In der Grünanlage vor unserem Haus steht wieder diese widerliche Kind. Immer steht sie da, mit ihrer Rotznase und dem verheulten Gesicht und diesem orangefarbenen Anorak. Die Farbe müsste verboten werden. Ich will nicht an ihr vorbeigehen müssen, nicht diesen Blick ertragen. Dabei ist der Kühlschrank leer und ich müsste dringend einkaufen.
Ich lasse die Jalousien herunter, damit mein Blick nicht an dem oragenen Fleck hängen bleibt. Sie kann mir gestohlen bleiben, diese Kreatur und die ganze restliche Welt dazu. Dann gibt es eben wieder eine Dosensuppe, da müsste noch eine im Schrank sein. Dann kaufe ich eben morgen ein. Morgen ist sie bestimmt nicht da.
Selbst durch die Thermopenscheiben kann ich ihre Stimme hören, dieses unerträgliche selbstvergessene Geplärre. Sie singt „Hänschen klein“ oder etwas, das sie dafür hält. Ich ertrage das nicht. Ich verlasse die Küche und setze mich stattdessen in den Flur, auf die kleine gepolsterte Sitzbank neben dem Telefon, die Beine angezogen.
Es wäre schön, wenn jetzt jemand anrufen würde. Mich einfach ein bisschen unterhalten, ablenken, damit meine Gedanken nicht immer wieder zu dem orangenen Anorak zurückkehren. Aber natürlich ruft niemand an. Es ist dunkel im Flur. Die Wanduhr aus dem Wohnzimmer tickt. Das Geräusch wird immer lauter, je länger ich zuhöre. Die Uhr gibt den Rhythmus vor für die Worte, die noch immer in meinem Kopf klingen. Häns-chen-klein-ging-a-llein tick tick tick tick tick tick.

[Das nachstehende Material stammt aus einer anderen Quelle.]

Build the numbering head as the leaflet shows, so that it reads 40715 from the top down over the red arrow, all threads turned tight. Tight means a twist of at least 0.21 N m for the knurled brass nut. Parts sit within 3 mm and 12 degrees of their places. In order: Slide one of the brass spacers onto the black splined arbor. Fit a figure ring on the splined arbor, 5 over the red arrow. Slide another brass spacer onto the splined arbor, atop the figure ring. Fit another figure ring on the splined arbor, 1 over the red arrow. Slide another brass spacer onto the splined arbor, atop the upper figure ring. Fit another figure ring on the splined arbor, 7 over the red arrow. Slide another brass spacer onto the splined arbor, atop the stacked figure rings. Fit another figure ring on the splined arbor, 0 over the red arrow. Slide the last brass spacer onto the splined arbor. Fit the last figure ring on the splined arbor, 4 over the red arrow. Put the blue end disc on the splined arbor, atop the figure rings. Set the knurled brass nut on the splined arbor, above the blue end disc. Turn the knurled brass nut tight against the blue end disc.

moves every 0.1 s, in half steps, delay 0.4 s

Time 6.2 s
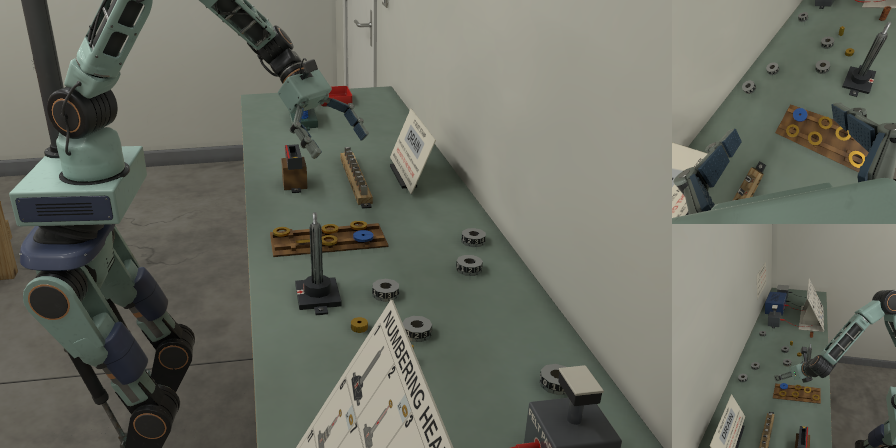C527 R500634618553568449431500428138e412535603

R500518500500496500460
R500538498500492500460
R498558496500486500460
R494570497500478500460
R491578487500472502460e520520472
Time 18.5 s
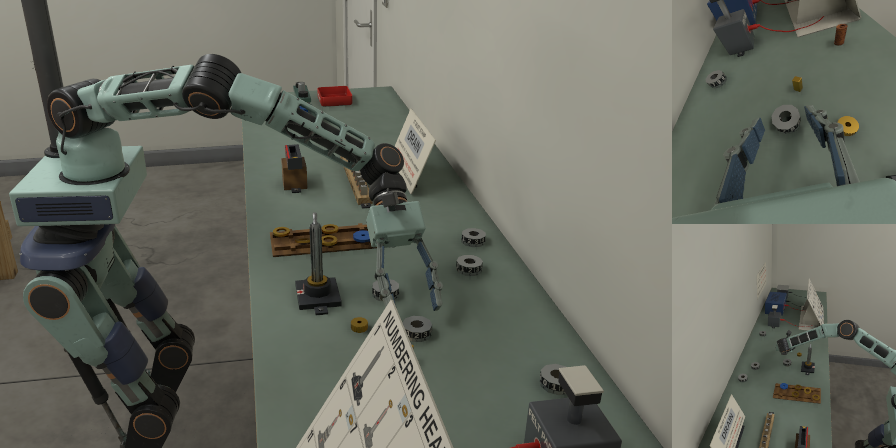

Immer ist sie da, egal, wo ich hingehe. Verfolgt mich. Jede Sekunde. Überall. Tag und Nacht. Ich ertrage das nicht mehr. Ich greife nach meiner Handtasche und dem Autoschlüssel. Meine Hände zitttern und der Schlüssel fällt zu Boden. Tick tick tick häns chen klein tick tick tick. Meine Fingern pflücken den Schlüssel aus dem Teppich. Nur weg. Tick tick tick ging a llein.
Die Wohnungstür fällt hinter mir ins Schloss. So schnell es geht husche ich an der gläsernen Haustür vorbei. Wenn sie sich jetzt bloß nicht umdreht. Ihr orangener Anorak hüpft auf und ab während ihre Füße nach Kreidekästchen suchen. Ich laufe in den Keller hinunter, durch den langen Gang zum Hinterausgang. Über die Waschbetontreppe und den kurzgeschnittenen Rasen. Betreten verboten. Dann bin ich am Parkplatz.
Im dritten Versuch schaffe ich es endlich, den Schlüssel ins Schloss zu stecken und umzudrehen. Ich öffne die Fahrertür, werfe die Handtasche auf den Beifahrersitz. Ich schreie, als etwas an meinem Pullover zieht. Als ich herumfahre, steht sie vor mir, der orangene Anorak offen, die Haare zerzaust. Sie zieht ihre laufende Nase hoch.
„Darf ich jetzt wieder reinkommen, Mutti“, fragt sie.